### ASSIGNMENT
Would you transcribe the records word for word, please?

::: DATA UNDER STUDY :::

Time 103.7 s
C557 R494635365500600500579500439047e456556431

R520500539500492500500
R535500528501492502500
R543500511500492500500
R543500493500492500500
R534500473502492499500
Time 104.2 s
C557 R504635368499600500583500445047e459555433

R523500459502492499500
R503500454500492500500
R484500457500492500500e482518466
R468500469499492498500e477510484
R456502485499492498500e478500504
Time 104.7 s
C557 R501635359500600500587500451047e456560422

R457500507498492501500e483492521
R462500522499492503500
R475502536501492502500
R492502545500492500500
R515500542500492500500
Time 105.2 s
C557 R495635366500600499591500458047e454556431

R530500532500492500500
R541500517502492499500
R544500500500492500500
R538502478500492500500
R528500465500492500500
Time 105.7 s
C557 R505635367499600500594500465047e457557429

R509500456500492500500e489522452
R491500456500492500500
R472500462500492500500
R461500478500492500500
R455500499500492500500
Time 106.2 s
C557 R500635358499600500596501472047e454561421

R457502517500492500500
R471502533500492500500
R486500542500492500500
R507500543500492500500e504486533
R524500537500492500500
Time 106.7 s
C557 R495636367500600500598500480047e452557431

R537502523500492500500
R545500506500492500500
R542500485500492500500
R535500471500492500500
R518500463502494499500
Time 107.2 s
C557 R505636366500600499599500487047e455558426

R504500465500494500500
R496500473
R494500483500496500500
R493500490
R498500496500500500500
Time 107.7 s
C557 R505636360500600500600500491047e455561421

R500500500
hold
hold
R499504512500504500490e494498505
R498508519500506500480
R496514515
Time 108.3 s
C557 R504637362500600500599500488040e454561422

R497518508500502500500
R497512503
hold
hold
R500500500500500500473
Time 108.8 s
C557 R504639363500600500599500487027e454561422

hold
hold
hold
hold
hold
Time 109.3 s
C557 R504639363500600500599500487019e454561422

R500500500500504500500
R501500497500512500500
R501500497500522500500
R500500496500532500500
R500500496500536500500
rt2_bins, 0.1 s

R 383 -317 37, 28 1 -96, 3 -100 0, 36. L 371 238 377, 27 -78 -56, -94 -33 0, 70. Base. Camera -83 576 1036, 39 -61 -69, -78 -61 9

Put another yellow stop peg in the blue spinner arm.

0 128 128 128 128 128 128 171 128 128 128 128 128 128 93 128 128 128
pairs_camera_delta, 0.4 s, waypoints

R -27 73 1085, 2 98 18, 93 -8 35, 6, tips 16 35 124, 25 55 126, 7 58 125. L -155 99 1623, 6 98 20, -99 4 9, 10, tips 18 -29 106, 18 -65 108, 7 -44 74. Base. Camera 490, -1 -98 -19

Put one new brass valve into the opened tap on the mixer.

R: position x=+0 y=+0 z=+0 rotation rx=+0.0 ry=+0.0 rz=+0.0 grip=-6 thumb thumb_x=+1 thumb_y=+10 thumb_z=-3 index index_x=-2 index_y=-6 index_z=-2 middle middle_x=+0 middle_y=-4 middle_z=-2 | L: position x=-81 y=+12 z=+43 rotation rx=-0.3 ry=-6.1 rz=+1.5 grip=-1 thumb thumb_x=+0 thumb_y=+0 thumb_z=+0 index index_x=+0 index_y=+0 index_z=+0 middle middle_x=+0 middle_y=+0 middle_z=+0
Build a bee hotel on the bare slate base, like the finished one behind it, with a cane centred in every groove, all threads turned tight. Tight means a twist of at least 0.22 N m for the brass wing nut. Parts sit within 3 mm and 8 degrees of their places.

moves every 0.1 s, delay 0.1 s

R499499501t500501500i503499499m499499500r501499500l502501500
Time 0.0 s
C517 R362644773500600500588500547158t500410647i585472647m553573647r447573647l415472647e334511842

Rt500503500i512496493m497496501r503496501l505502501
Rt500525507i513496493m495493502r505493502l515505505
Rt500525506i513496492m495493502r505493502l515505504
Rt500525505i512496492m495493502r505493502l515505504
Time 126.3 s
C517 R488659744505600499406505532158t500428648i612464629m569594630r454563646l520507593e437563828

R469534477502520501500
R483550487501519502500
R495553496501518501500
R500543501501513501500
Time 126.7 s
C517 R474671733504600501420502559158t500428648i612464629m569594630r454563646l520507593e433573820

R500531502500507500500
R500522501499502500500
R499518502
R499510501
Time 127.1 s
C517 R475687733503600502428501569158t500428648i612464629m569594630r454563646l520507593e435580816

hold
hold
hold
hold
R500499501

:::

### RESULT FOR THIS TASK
Time 103.7 s
C557 R494635365500600500579500439047e456556431

R520500539500492500500
R535500528501492502500
R543500511500492500500
R543500493500492500500
R534500473502492499500
Time 104.2 s
C557 R504635368499600500583500445047e459555433

R523500459502492499500
R503500454500492500500
R484500457500492500500e482518466
R468500469499492498500e477510484
R456502485499492498500e478500504
Time 104.7 s
C557 R501635359500600500587500451047e456560422

R457500507498492501500e483492521
R462500522499492503500
R475502536501492502500
R492502545500492500500
R515500542500492500500
Time 105.2 s
C557 R495635366500600499591500458047e454556431

R530500532500492500500
R541500517502492499500
R544500500500492500500
R538502478500492500500
R528500465500492500500
Time 105.7 s
C557 R505635367499600500594500465047e457557429

R509500456500492500500e489522452
R491500456500492500500
R472500462500492500500
R461500478500492500500
R455500499500492500500
Time 106.2 s
C557 R500635358499600500596501472047e454561421

R457502517500492500500
R471502533500492500500
R486500542500492500500
R507500543500492500500e504486533
R524500537500492500500
Time 106.7 s
C557 R495636367500600500598500480047e452557431

R537502523500492500500
R545500506500492500500
R542500485500492500500
R535500471500492500500
R518500463502494499500
Time 107.2 s
C557 R505636366500600499599500487047e455558426

R504500465500494500500
R496500473
R494500483500496500500
R493500490
R498500496500500500500
Time 107.7 s
C557 R505636360500600500600500491047e455561421

R500500500
hold
hold
R499504512500504500490e494498505
R498508519500506500480
R496514515
Time 108.3 s
C557 R504637362500600500599500488040e454561422

R497518508500502500500
R497512503
hold
hold
R500500500500500500473
Time 108.8 s
C557 R504639363500600500599500487027e454561422

hold
hold
hold
hold
hold
Time 109.3 s
C557 R504639363500600500599500487019e454561422

R500500500500504500500
R501500497500512500500
R501500497500522500500
R500500496500532500500
R500500496500536500500
rt2_bins, 0.1 s

R 383 -317 37, 28 1 -96, 3 -100 0, 36. L 371 238 377, 27 -78 -56, -94 -33 0, 70. Base. Camera -83 576 1036, 39 -61 -69, -78 -61 9

Put another yellow stop peg in the blue spinner arm.

0 128 128 128 128 128 128 171 128 128 128 128 128 128 93 128 128 128
pairs_camera_delta, 0.4 s, waypoints

R -27 73 1085, 2 98 18, 93 -8 35, 6, tips 16 35 124, 25 55 126, 7 58 125. L -155 99 1623, 6 98 20, -99 4 9, 10, tips 18 -29 106, 18 -65 108, 7 -44 74. Base. Camera 490, -1 -98 -19

Put one new brass valve into the opened tap on the mixer.

R: position x=+0 y=+0 z=+0 rotation rx=+0.0 ry=+0.0 rz=+0.0 grip=-6 thumb thumb_x=+1 thumb_y=+10 thumb_z=-3 index index_x=-2 index_y=-6 index_z=-2 middle middle_x=+0 middle_y=-4 middle_z=-2 | L: position x=-81 y=+12 z=+43 rotation rx=-0.3 ry=-6.1 rz=+1.5 grip=-1 thumb thumb_x=+0 thumb_y=+0 thumb_z=+0 index index_x=+0 index_y=+0 index_z=+0 middle middle_x=+0 middle_y=+0 middle_z=+0
Build a bee hotel on the bare slate base, like the finished one behind it, with a cane centred in every groove, all threads turned tight. Tight means a twist of at least 0.22 N m for the brass wing nut. Parts sit within 3 mm and 8 degrees of their places.

moves every 0.1 s, delay 0.1 s

R499499501t500501500i503499499m499499500r501499500l502501500
Time 0.0 s
C517 R362644773500600500588500547158t500410647i585472647m553573647r447573647l415472647e334511842

Rt500503500i512496493m497496501r503496501l505502501
Rt500525507i513496493m495493502r505493502l515505505
Rt500525506i513496492m495493502r505493502l515505504
Rt500525505i512496492m495493502r505493502l515505504
Time 126.3 s
C517 R488659744505600499406505532158t500428648i612464629m569594630r454563646l520507593e437563828

R469534477502520501500
R483550487501519502500
R495553496501518501500
R500543501501513501500
Time 126.7 s
C517 R474671733504600501420502559158t500428648i612464629m569594630r454563646l520507593e433573820

R500531502500507500500
R500522501499502500500
R499518502
R499510501
Time 127.1 s
C517 R475687733503600502428501569158t500428648i612464629m569594630r454563646l520507593e435580816

hold
hold
hold
hold
R500499501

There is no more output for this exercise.